Не так получилось на хуторе Малый Колодезь, в доме старой Дизелихи, умершей три дня назад в такой же, как нынче, январский метельный день.
Поминальный стол устроили в горнице. С кухни, от печи Дизелихины дочери носили тарелки с борщом, роняя в горячее варево слезы. За столом, даже после второй рюмки, ели молчаком, вздыхая, и быстро разошлись, оставив в доме двух дочерей старой Дизелихи, тоже немолодых, вдовых, да соседа, мужика по кличке Гулый, не больно путевого, хотя все вроде было при нем: руки-ноги. Но вот прилипло еще смолоду - Гулый. Значит, с изъяном.

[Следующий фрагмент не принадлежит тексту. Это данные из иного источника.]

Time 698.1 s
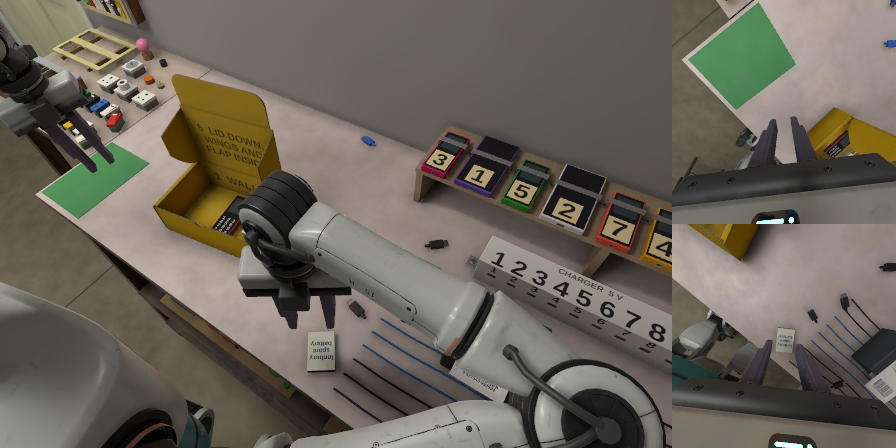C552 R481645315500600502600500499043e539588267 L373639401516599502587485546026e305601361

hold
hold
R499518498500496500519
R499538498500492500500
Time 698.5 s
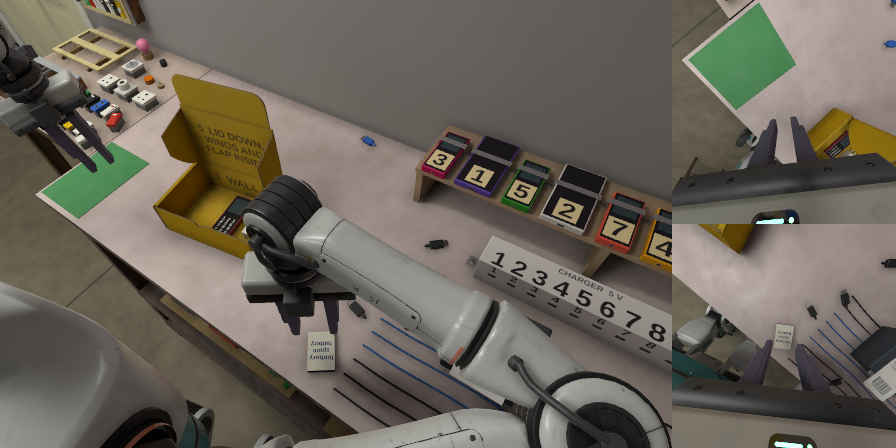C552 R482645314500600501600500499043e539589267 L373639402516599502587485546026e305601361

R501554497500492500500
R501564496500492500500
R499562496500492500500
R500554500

По-зимнему, по-ненастному быстро стемнело. В низкой хате весь день горел свет. По окнам шуршала метель. Последними уходили свои да родные, дочерей покойной успокаивая: "Не переживайте... Завтра, завтра уж..."
В доме - лишь дочери да Гулый. Он выпил и тоже говорил:
- Завтра... Завтра с утра лично сам пойду в Большой Колодезь прямо к утреннему наряду. Бульдозер на ходу. Дадут. Гарантия. Дело такое - похороны. Тем более - почетная колхозница. Лишь скажи - Дизелиха. Дадут, никаких разговоров. Наряд - в восемь. Председатель к сроку приходит, и я - как штык. Пригоню, схороним как положено. А вас никто не осудит. Стихея. Погода разорилась.